The second set of liabilities could arise from claims made against the directors either by the company or the shareholders for breaches of directors’ duties. Since directors owe the duties to the company, at the outset it is the company that can bring a claim. Where the company is unable (or does not wish) to do so, it is open to the shareholders to bring a derivative claim on behalf of the company to recover monies for breach of directors’ duties. These claims are quite robust in theory, but are riddled with tremendous difficulties in practice. At a substantive level, there are obvious inadequacies regarding the types of remedies that can be exercised for breaches of directors’ duties, as Mihir has previously elaborated. Others relate to the speed and cost-effectiveness of bringing these actions. Given the jaw dropping rates of docket explosion before the Indian courts, the ability of shareholders or the company to bring a suit, and even more, to enforce a successful claim against directors, is highly doubtful. It is not surprising that India displays a rather meagre track record of civil claims against directors that have resulted in payouts by them.
In order to obviate the difficulties (particularly on the procedural count) under the pre-existing law, the 2013 Act institutes mechanisms that are novel in the Indian context. The first is the establishment of a class action mechanism that allows a group of shareholders (constituting a minimum of 100 shareholders or those holding 10% shares in the company) to bring an action on behalf of all affected parties, which includes claims for compensation from directors for any fraudulent, unlawful or wrongful act or omission or conduct on their part. More importantly, the 2013 Act devices a mechanism to sidestep the regular court system by enabling such actions to be brought before a yet-to-be-constituted National Company Law Tribunal (NCLT) that is expected to be speedier, more efficient and cost-effective. Once these remedial mechanisms are in place, it is likely that directors may be subject to greater scrutiny through the use of civil liability suits by companies and shareholders. Only time will tell whether the directors’ liabilities regime in India would transform itself from a scenario where directors face almost no lawsuits for company law duties to one where they might face too many lawsuits, and as to what impact that might have on their willingness to serve on corporate boards as well as on their conduct.

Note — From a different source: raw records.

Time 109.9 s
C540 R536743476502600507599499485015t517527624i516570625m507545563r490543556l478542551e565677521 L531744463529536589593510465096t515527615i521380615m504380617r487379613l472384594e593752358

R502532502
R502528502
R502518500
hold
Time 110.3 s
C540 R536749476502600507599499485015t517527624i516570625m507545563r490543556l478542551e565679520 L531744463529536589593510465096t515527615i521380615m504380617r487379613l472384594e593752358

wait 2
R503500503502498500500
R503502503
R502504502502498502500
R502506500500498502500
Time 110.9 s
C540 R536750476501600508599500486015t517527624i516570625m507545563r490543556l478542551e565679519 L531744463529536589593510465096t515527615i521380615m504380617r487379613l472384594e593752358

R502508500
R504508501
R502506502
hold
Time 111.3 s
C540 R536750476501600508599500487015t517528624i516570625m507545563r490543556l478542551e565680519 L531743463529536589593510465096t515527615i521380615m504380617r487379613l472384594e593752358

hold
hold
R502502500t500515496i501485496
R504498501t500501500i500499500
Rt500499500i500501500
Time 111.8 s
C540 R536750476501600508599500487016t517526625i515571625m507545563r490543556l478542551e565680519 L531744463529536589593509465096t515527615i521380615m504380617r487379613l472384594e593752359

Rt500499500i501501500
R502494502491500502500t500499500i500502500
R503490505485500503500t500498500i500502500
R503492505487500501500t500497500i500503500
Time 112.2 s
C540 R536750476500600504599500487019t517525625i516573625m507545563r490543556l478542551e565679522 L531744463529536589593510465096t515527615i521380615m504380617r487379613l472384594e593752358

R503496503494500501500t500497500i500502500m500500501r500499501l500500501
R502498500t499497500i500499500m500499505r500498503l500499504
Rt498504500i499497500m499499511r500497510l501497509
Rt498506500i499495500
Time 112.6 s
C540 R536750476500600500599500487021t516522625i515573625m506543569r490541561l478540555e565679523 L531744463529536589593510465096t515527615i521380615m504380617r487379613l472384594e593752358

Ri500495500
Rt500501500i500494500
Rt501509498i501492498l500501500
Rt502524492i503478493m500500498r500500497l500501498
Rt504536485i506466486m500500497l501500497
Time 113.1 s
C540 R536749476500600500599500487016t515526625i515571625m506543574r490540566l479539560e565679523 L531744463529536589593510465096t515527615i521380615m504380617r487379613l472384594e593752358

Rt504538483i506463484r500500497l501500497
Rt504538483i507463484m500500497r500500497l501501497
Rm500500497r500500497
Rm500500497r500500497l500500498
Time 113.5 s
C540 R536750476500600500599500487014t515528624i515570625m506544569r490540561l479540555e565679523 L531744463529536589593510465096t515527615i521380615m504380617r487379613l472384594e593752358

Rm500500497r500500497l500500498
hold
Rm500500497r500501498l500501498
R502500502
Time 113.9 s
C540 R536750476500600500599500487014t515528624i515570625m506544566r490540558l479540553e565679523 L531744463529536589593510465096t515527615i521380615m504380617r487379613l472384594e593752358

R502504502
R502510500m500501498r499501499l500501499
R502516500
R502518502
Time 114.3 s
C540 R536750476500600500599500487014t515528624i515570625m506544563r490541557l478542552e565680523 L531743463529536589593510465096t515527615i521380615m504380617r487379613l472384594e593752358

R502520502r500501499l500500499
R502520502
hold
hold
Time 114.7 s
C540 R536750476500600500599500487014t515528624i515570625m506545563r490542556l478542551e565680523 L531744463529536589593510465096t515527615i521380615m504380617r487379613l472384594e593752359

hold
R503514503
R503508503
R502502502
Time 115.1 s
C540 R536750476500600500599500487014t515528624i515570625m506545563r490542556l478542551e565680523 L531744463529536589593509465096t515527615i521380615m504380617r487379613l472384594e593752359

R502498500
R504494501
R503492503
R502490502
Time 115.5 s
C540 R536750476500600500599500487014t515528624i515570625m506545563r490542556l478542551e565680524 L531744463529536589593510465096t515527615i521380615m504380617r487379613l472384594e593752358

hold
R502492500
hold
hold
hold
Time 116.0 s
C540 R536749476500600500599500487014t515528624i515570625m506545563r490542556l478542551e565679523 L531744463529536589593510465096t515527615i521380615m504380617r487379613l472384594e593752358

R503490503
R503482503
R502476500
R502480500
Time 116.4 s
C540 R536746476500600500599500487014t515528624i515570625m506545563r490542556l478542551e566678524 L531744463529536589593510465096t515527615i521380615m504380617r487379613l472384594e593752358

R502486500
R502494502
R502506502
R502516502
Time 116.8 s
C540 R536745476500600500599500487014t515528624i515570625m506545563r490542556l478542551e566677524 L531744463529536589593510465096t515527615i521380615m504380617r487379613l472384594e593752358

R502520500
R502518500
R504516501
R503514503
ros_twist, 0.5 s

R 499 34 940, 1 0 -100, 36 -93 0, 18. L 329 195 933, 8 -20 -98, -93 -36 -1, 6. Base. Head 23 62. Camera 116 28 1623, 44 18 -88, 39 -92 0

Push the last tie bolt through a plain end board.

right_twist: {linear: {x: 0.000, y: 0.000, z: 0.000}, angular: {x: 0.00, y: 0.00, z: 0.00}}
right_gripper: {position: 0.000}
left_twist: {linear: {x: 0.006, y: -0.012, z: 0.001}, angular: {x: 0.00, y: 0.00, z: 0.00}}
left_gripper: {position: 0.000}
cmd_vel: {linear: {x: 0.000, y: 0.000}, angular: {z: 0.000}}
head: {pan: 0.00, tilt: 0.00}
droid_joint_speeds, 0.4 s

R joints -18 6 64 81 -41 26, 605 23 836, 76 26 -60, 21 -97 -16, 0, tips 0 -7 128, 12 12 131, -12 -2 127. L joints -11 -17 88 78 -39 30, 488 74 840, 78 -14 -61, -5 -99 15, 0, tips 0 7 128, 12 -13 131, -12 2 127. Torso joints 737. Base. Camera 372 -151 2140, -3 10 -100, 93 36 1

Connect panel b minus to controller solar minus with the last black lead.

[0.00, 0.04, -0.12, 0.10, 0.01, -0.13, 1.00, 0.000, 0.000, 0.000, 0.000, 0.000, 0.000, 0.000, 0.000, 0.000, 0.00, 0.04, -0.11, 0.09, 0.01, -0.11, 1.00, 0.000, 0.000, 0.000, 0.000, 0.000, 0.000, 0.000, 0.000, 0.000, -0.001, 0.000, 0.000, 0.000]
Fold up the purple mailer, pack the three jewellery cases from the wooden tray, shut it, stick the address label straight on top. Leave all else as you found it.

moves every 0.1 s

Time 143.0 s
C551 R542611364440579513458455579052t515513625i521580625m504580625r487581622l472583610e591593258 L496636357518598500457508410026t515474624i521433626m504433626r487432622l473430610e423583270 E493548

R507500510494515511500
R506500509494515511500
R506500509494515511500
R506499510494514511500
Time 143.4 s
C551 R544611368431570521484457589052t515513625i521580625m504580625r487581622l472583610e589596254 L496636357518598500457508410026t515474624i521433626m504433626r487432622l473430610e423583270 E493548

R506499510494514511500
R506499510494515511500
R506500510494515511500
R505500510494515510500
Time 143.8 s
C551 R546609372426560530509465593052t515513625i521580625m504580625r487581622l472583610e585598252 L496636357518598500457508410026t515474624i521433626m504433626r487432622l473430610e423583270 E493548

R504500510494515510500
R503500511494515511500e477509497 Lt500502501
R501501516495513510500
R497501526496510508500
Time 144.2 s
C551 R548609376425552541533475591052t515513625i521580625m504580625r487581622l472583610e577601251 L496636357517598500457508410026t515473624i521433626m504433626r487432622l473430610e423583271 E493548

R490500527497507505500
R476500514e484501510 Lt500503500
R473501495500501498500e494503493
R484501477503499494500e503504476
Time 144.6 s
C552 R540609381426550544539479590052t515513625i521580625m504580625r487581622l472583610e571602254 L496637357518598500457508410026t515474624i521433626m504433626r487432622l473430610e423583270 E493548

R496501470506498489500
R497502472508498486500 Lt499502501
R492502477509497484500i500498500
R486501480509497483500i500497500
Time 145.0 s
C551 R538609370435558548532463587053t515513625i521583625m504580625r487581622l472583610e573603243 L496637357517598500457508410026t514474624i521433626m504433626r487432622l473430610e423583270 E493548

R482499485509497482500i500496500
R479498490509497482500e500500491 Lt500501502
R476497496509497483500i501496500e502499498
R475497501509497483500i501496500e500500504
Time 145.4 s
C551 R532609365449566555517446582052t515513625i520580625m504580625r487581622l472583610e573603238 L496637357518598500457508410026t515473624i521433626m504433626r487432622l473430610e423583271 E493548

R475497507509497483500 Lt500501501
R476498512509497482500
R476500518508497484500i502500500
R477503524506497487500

The severity of the liability provisions is softened through certain mitigating factors that operate in favour of directors.
Safe Harbour Provisions
First, there are certain relief or safe harbour provisions. For instance, in any proceedings, a director could seek relief on the ground that he or she acted honestly and reasonably and that having regard to all the circumstances of the case, such director ought fairly to be excused. This relief available under the Companies Act, 1956 (the 1956 Act) has been continued in the 2013 Act as well.
The newer legislation, however, creates a specific safe harbor provision for independent directors. In order to balance the extensive nature of the duties and liabilities imposed on independent directors, the 2013 Act seeks to limit their liability only to matters directly relatable to them. An independent director is liable “only in respect of such acts of omission or commission by a company which had occurred with his knowledge, attributable through board processes, and with his consent or connivance or where he had not acted diligently.” (section 149(12)). This is to insulate potential liability for independent directors for acts of the company for no fault of their own. While such a provision for limitation of liability is useful, much would depend upon the manner in which courts interpret it based on the specific facts and circumstances of individual cases. In order to understand the scope of this provision, it would be useful to dissect the operative expressions: (i) “knowledge”, (ii) “attributable through board processes”, (iii) “consent or connivance”, and (iv) “not acted diligently”.
When is a matter within the “knowledge” of an independent director? As is well known, independent directors, playing a non-executive role in the company, are involved in matters relating to the company only on a sporadic basis and not with any level of periodicity. The involvement may range from participation in board meetings to discussions with management to contributions made in case of specific issues of strategic nature that may arise from time to time. Moreover, questions may arise as to whether “knowledge” in this regard would refer to actual knowledge or constructive knowledge. In response to this question, it might be eminently reasonable to include both actual and constructive knowledge within the provision. Actual knowledge would refer to something the director in fact knew. Constructive knowledge, on the other hand, would refer to something the director “ought to know”, which would impose an obligation on the director to conduct due enquiry. Mere reference to actual knowledge would lead to absurd results, as the director may be better off in a position of ignorance, which defeats the purpose. It would motivate directors to refrain from probing further in case any “red flags” have been raised. It goes without saying that such a broad interpretation would impose more onerous obligations on directors.
(ii) Attributable Through Board Processes
While the question of “knowledge” (actual or constructive) is not altogether novel and arises in various areas of contract, corporate and commercial law, the extension of knowledge to that “attributable through board processes” makes the concept wider. This would mean that a director would be deemed to have knowledge of all matters that have been taken up at the board level. For example, if board papers are delivered to a director along with the agenda for a meeting, the director may be imputed with knowledge regarding the contents of those papers. Similarly, the director would be deemed to have knowledge of all matters discussed at a board meeting. In order to invoke the safe harbour provision, directors may be required to take additional practical steps. For example, directors must ensure that any questions raised by them in a board meeting or any dissent expressed is properly recorded in the minutes of the meeting so as to provide prima facie evidence of proceedings before the board in case the role of the director were to be called into question in a liability suit.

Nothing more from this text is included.